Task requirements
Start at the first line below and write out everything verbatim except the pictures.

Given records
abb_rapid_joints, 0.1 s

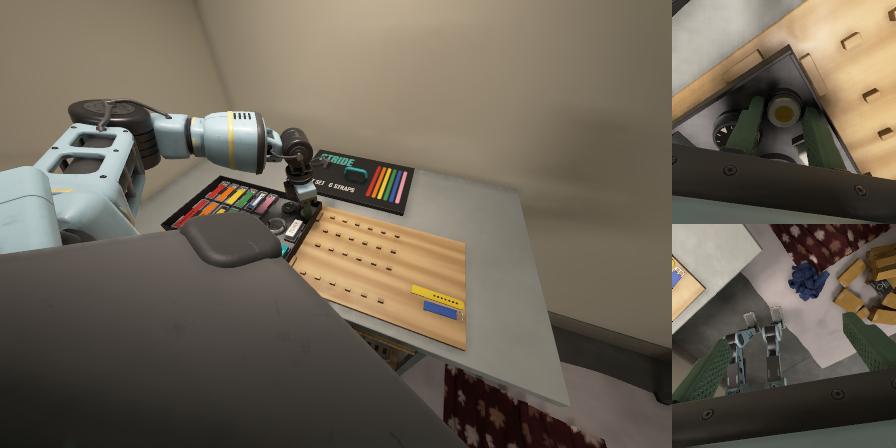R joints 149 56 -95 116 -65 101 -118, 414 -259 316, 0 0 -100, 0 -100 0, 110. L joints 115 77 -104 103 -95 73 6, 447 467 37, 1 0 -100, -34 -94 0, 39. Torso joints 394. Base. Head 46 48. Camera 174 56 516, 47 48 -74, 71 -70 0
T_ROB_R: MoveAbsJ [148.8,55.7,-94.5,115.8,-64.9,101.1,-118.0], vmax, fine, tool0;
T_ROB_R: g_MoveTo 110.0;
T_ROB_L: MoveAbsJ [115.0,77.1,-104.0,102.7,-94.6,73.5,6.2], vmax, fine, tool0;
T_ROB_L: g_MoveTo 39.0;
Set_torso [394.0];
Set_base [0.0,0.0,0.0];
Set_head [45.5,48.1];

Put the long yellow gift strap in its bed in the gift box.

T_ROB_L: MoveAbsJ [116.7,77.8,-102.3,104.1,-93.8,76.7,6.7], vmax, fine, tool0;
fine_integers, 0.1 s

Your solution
abb_rapid_joints, 0.1 s

R joints 149 56 -95 116 -65 101 -118, 414 -259 316, 0 0 -100, 0 -100 0, 110. L joints 115 77 -104 103 -95 73 6, 447 467 37, 1 0 -100, -34 -94 0, 39. Torso joints 394. Base. Head 46 48. Camera 174 56 516, 47 48 -74, 71 -70 0
T_ROB_R: MoveAbsJ [148.8,55.7,-94.5,115.8,-64.9,101.1,-118.0], vmax, fine, tool0;
T_ROB_R: g_MoveTo 110.0;
T_ROB_L: MoveAbsJ [115.0,77.1,-104.0,102.7,-94.6,73.5,6.2], vmax, fine, tool0;
T_ROB_L: g_MoveTo 39.0;
Set_torso [394.0];
Set_base [0.0,0.0,0.0];
Set_head [45.5,48.1];

Put the long yellow gift strap in its bed in the gift box.

T_ROB_L: MoveAbsJ [116.7,77.8,-102.3,104.1,-93.8,76.7,6.7], vmax, fine, tool0;
fine_integers, 0.1 s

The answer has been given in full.